When people talk about the traditional financial system, the most immediate impression is often that it is slow.

Cross-border transfers are slow. Deposits take time to arrive. Trade settlement is delayed. Capital moving from one market to another can take far longer than users expect. Compared with the real-time responsiveness of today’s internet products, traditional finance often feels heavy, complex, and inefficient.

But defining the problem only as “slow” does not go far enough.

The deeper issue is that the underlying structure of global finance remains highly fragmented. Capital cannot move as freely as information not simply because one part of the process is inefficient, but because settlement systems, market structures, account networks, time zones, and currencies were never designed as one unified global network.

image.png

In the traditional financial system, settlement is fragmented. Different markets use different clearing and settlement mechanisms. Different assets follow different settlement cycles. Financial institutions across regions often depend on separate back-end systems. A transaction may appear complete on the user interface, but behind the scenes, fund movement, asset confirmation, and final settlement may still need to pass through multiple systems and institutions.

This means that executing a trade and completing the actual transfer of value are not the same thing.

Markets are fragmented as well. Global assets may be visible to users, but different markets do not truly operate through one unified entry point. U.S. stocks, European equities, Asian markets, ETFs, bonds, and other financial products are often distributed across different trading systems, broker channels, and regulatory frameworks. Users can access global market information in real time, but that does not mean they can participate in those markets with the same level of efficiency.

This fragmentation makes “global markets” feel more like an information concept than a truly seamless capital network.

Account systems are also fragmented. To participate in global financial markets, users often need to deal with different platforms, accounts, banking channels, and identity verification processes. Local bank accounts, brokerage accounts, foreign exchange accounts, custody accounts, and trading accounts are not naturally connected. Every time funds move between these accounts, new time costs, operational costs, and compliance costs may appear.

The more accounts involved, the longer the path becomes. The longer the path becomes, the lower the efficiency.

Time zone fragmentation further amplifies this discontinuity. The internet operates 24/7. Information can spread at any time, and users can observe changes in global markets whenever they happen. But traditional financial systems still depend heavily on business days, banking hours, market opening times, and cross-border processing windows. When one market is actively trading, another region’s banking system may already be closed. When users want to move capital, the relevant institutions may still be waiting for the next business day.

This is why global finance may look digital on the surface, but still does not feel like a truly internet-native experience.

Currency fragmentation is another more fundamental issue. Global capital movement is rarely a simple transfer from point A to point B. It often involves currency conversion. Different countries use different currencies, different assets are priced in different units, and different financial institutions settle in different currencies. Before users can enter global markets, they often need to complete FX conversion, cross-border transfers, and account funding. Each conversion can introduce exchange rate costs, transaction fees, quota limits, and uncertainty around arrival time.

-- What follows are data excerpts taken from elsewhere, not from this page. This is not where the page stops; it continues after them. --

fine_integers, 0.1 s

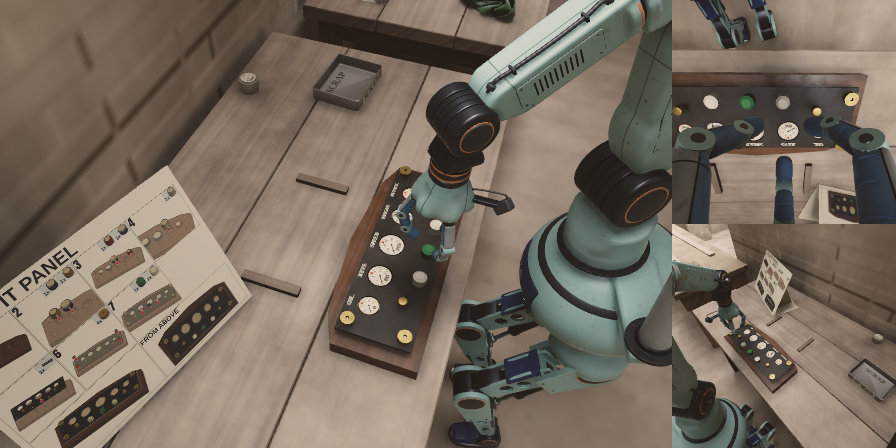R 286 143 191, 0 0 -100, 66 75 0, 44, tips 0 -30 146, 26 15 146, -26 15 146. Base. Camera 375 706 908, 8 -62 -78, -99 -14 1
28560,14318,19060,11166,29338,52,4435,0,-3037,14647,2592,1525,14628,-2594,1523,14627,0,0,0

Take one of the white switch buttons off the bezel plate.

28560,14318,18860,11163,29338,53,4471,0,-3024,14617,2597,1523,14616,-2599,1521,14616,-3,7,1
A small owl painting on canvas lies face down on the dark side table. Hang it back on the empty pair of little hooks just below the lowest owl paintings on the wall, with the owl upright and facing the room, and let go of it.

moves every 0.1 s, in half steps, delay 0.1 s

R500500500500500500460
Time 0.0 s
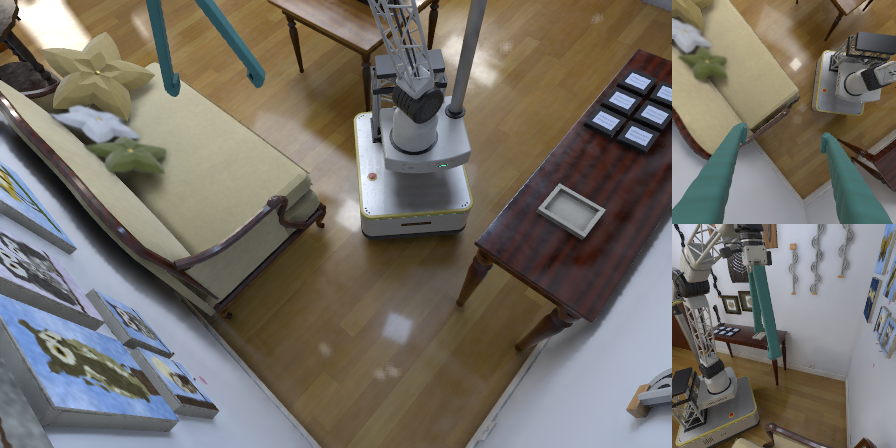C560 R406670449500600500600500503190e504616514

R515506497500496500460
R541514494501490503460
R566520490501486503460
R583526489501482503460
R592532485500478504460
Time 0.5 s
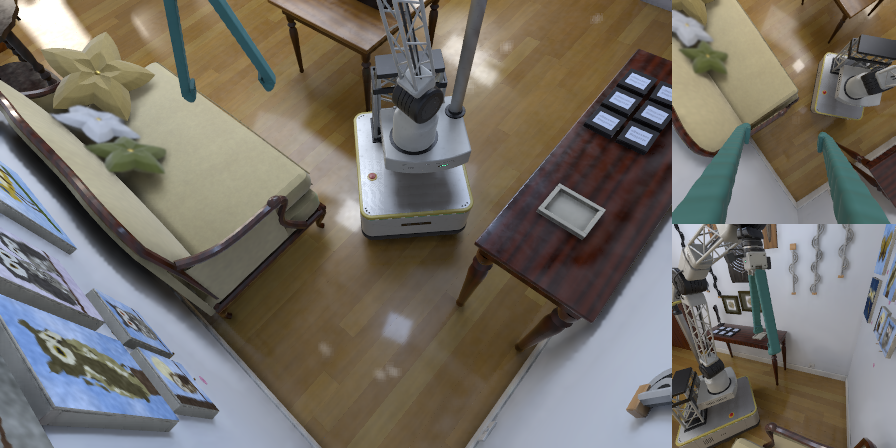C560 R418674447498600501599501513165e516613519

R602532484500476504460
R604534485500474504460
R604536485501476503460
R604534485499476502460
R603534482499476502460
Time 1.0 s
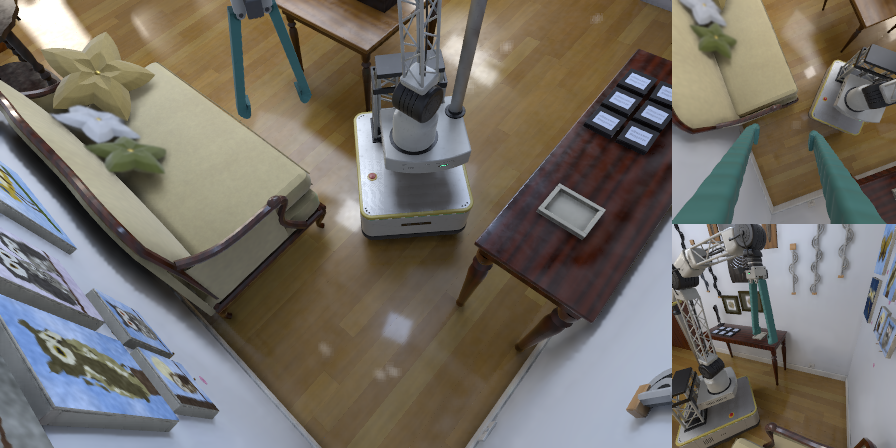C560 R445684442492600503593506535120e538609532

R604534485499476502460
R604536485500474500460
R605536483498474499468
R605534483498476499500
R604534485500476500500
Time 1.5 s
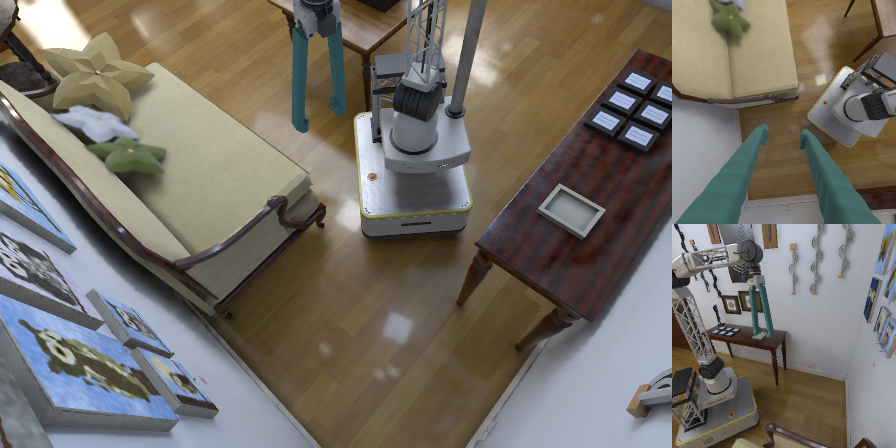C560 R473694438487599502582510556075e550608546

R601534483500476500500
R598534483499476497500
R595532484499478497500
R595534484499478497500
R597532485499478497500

Capital does not move directly into the market. It is first repeatedly converted inside a complex currency system.

When all of these issues compound, global capital cannot truly move in real time. This is not the inefficiency of a single process. It is a systemic friction built into the architecture of global finance. Fragmented settlement slows value confirmation. Fragmented markets disperse asset access. Fragmented accounts lengthen capital pathways. Fragmented time zones create discontinuity. Fragmented currencies increase the cost of cross-border movement.

So the problem with traditional finance is not only that it is slow. It is that it was never built to be natively global.

This stands in sharp contrast to the internet. The internet was designed as a global connection network from the beginning. Information can move across regions, platforms, and devices almost instantly. Users do not need to understand the underlying protocols or care how many servers a message passes through. They simply send, receive, and interact.

Finance is different. The financial system was built around local banks, local regulation, local markets, and local accounts. It can serve a regional market, and it can connect different regions through complex cross-border networks, but it was not originally designed for global real-time movement.

Information is already connected in real time, but capital is still trapped in legacy systems.